A tool that allows users to view, track, and analyze multiple data points at once. A dashboard is centered around data visualizations, including charts, graphs, and maps.
- Data Quality
The quality of a particular dataset may be defined by measures of it’s accuracy, completeness, reproducibility, lineage, and recency.
For instance, a ‘poor’ dataset may be better defined by noting that it is inaccurate, missing values, cannot be reproduced/collected again by the same methods, cannot explain where it came from/who produced it, and is many months or years old and therefore not necessarily representative of the current reality.

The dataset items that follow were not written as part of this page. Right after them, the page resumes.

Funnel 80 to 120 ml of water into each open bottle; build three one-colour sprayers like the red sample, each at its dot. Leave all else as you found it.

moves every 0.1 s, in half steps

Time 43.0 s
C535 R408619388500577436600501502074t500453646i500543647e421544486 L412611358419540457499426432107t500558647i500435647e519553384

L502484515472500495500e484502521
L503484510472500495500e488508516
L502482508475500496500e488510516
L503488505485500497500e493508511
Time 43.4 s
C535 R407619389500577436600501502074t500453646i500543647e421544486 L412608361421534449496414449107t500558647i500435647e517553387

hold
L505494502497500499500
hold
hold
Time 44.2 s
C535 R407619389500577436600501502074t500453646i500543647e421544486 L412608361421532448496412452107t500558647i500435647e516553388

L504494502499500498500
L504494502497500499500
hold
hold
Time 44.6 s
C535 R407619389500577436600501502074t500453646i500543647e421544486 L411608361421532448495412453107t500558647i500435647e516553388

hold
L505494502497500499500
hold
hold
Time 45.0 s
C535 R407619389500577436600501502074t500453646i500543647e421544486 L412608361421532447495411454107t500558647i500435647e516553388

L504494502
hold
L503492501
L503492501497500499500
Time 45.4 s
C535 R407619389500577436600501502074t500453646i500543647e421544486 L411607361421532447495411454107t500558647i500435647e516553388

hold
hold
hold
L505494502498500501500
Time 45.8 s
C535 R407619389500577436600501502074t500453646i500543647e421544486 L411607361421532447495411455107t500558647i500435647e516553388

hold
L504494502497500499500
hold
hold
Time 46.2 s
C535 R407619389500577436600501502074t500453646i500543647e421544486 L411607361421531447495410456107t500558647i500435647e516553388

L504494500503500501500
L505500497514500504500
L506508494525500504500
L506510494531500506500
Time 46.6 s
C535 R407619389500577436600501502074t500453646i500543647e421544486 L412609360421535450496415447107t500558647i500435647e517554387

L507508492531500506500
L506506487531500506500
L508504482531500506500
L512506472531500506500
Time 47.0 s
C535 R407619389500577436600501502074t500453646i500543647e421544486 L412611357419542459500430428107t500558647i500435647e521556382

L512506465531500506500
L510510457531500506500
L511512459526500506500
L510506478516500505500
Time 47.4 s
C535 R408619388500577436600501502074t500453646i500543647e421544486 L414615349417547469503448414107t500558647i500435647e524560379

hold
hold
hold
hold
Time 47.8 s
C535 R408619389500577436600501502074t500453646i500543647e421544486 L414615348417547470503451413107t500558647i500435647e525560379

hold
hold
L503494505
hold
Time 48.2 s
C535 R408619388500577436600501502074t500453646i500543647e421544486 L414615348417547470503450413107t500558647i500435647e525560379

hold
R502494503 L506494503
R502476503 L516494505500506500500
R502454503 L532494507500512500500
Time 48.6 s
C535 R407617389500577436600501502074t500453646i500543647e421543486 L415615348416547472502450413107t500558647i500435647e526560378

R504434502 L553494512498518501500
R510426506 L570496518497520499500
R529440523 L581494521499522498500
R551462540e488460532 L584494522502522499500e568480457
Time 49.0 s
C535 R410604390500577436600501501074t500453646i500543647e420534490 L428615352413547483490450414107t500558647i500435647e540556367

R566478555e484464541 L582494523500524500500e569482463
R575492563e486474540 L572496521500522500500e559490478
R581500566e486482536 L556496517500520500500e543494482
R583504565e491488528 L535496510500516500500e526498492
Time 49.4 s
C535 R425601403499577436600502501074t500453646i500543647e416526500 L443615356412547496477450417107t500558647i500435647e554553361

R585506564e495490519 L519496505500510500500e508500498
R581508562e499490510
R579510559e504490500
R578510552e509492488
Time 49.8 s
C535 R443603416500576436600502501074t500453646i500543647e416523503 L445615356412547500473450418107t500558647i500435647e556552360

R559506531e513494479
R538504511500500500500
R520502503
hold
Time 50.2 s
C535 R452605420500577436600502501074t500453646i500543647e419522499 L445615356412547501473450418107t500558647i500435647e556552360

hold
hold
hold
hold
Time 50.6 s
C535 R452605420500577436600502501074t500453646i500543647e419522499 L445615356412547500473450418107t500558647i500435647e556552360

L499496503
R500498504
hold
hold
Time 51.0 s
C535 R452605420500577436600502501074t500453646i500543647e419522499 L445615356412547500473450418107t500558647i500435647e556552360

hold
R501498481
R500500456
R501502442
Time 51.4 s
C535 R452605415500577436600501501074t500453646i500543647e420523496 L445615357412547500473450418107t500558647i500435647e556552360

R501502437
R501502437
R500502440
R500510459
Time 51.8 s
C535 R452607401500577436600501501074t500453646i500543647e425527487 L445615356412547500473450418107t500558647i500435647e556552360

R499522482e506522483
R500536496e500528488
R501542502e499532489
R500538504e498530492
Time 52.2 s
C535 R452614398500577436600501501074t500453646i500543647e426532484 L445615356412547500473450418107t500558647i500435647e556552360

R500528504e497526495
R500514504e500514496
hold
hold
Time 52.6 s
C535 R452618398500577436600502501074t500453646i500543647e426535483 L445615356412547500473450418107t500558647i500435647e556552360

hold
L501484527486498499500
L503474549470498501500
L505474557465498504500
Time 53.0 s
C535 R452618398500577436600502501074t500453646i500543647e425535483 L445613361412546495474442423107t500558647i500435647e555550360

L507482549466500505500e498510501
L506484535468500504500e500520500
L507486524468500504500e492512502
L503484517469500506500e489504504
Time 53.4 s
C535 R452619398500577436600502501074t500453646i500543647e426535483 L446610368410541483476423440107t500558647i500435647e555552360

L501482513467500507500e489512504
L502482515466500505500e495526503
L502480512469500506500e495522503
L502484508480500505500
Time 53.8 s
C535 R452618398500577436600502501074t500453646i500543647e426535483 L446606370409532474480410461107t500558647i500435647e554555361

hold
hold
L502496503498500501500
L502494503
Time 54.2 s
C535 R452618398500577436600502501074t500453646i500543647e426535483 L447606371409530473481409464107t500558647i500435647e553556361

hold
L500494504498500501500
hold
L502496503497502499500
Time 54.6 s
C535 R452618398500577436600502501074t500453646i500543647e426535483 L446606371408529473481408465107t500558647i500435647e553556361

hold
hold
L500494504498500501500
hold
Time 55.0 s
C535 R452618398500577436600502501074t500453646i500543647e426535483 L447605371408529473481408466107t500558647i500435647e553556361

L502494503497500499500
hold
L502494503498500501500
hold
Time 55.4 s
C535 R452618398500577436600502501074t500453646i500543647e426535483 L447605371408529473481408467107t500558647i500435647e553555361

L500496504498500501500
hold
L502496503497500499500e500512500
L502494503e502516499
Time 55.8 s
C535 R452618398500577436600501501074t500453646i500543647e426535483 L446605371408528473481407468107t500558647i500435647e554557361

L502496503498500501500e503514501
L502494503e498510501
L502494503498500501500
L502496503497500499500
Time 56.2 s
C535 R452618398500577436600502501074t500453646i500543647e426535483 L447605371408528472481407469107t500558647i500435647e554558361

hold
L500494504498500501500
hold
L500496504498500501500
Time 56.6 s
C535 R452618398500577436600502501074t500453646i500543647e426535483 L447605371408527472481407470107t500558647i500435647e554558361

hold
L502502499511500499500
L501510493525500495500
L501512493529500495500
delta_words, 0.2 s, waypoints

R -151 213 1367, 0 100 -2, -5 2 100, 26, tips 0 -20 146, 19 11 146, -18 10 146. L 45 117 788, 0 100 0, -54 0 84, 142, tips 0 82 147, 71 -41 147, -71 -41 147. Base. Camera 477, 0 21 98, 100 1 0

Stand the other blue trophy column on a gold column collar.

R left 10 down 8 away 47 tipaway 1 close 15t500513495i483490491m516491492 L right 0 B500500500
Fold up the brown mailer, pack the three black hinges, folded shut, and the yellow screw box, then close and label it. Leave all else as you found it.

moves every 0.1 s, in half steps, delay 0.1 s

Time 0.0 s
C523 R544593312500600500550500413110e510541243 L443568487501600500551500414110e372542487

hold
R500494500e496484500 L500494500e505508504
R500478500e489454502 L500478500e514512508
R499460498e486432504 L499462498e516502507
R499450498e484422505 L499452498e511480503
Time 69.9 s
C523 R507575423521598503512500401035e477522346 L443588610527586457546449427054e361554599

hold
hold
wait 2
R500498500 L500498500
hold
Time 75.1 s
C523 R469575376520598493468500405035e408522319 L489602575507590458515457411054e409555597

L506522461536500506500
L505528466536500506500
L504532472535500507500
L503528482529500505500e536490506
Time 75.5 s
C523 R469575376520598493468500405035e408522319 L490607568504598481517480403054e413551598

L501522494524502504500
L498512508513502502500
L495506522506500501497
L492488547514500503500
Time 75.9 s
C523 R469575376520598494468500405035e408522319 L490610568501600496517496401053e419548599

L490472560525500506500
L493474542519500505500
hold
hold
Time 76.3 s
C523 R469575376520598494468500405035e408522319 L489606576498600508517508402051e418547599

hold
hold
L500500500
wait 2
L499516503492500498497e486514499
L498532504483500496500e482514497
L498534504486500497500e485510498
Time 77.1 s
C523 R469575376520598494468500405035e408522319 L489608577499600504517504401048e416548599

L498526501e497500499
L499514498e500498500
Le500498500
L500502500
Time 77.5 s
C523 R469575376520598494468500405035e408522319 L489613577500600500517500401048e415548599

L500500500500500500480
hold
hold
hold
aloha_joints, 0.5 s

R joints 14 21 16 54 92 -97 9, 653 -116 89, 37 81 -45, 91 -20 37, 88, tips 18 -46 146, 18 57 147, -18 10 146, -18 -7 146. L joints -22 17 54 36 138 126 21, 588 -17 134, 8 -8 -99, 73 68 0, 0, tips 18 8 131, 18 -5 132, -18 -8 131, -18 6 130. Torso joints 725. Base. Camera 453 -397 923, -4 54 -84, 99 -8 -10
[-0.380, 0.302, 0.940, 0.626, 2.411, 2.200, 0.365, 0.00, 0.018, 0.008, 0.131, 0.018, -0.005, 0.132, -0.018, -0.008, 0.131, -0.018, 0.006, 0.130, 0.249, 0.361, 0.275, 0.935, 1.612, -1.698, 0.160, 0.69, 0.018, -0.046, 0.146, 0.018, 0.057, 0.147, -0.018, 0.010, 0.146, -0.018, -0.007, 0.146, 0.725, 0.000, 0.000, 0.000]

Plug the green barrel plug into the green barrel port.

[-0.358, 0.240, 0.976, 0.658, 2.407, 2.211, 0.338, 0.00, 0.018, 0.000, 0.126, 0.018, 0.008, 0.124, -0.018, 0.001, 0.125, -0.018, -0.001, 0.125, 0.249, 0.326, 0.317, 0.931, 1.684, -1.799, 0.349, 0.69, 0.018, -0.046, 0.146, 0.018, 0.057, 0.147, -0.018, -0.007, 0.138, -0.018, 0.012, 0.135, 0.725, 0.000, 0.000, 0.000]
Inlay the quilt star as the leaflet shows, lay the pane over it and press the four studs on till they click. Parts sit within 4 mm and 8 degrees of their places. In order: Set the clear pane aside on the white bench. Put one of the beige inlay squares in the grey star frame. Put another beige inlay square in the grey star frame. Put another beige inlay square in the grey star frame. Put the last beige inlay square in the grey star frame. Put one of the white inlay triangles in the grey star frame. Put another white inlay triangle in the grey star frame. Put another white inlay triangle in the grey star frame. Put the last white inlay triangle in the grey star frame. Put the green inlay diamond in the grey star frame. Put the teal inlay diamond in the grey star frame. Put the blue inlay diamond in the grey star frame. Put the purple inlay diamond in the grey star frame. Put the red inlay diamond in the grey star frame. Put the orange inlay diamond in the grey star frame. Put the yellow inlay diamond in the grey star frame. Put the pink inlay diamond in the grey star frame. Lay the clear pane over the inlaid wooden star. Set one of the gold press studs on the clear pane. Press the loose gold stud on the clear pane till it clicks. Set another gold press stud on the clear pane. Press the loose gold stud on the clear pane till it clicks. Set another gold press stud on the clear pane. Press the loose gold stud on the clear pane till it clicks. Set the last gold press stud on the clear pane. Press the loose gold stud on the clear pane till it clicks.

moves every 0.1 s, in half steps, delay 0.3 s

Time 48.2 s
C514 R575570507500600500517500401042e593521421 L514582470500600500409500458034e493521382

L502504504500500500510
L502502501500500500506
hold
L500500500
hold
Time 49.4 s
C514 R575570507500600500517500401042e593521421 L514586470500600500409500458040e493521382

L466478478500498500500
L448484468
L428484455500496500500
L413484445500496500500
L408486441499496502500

The poorer the dataset, the less likely it is to be a useful dataset for analysis, adjudication, policymaking, etc.
- Data Resource
This refers to the actual data, usually provided as a file (csv, xls, xlsx, dat, zip, tar, pdf, etc.) but may also be a URL that provides access to the data. CSV is one of the most widely used data file formats and can be opened and edited by almost any simple text editor as well as Microsoft Excel, Apple Numbers, or Google Spreadsheets.
A dataset is an identifiable collection of structured data objects unified by some criteria (authorship, subject, scope, spatial or temporal extent…) this unifiying criteria is called metadata. In DKAN, the term dataset refers to the metadata plus the data resource(s). A dataset can have multiple data resources and these are listed under the metadata property called distribution.
A datastore is the data resource stored in a database. DKAN will import data from a UTF-8 encoded csv file into a database table and provide an API endpoint from which other applications can run queries on that data.
Within a dataset, distribution is used to aggregate the metadata specific to a dataset’s data resource. Each distribution should contain one accessURL or downloadURL. A downloadURL should always be accompanied by mediaType (file format).
This is the migration of datasets from one data portal into another. It can also be used to manage a group of datasets from a single JSON file.
- Harvest Plan
The harvest plan is the configuration used to import data into your catalog. The structure of a DKAN harvest plan can be found here.
Metadata is structured information that describes, explains, locates, or otherwise makes it easier to retrieve, use, or manage an information resource (NISO 2004, ISBN: 1-880124-62-9).
The challenge is to define and name standard metadata fields so that a data consumer has sufficient information to find, process and understand the described data. The more information that can be conveyed in a standardized regular format, the more valuable data becomes. Metadata can range from basic to advanced, from allowing one to discover the mere fact that a certain data asset exists and is about a general subject all the way to providing detailed information documenting the structure, processing history, quality, relationships, and other properties of a dataset.
Making metadata machine readable greatly increases its utility, but requires more detailed standardization, defining not only field names, but also how information is encoded in the metadata fields.
- Moderation State
Datasets will have a publishing status (published or unpublished).
Datasets will also have a moderation state, DKAN provides the following moderation states to facilitate an editorial workflow for the content of your catalog.
Draft: Status is unpublished. This moderation state means the content is only visible to authenticated users with permission to view/edit unpublished content.
Published: Status is published. This moderation state means the content is publicly available, no authentication required to view.
Published (hidden): Status is published. This moderation state means the content is publicly available, but will not be indexed, meaning it will not be discoverable through the Dataset Search page. This ‘hidden’ state keeps the API endpoints public but the user must know the ID, and the dataset page is only visible if you know the URL.
Archived: Status is unpublished. This state is useful if you have published a dataset, but would like to remove it from public access but not delete it entirely.
Orphaned: Status is unpublished. This state is only available to the harvest workflow. If you are harvesting datasets from another catalog and a dataset is removed from the source catalog, the local copy will be deleted and it’s referenced distribution, keyword, and category nodes will be set to the ‘orphaned’ state if not used by other datasets.
Schema refers to the structure of data as a blueprint for how a database or data object is constructed. The schema describes each column (or field) that will be encountered within the record, defining the column name, data type, and description.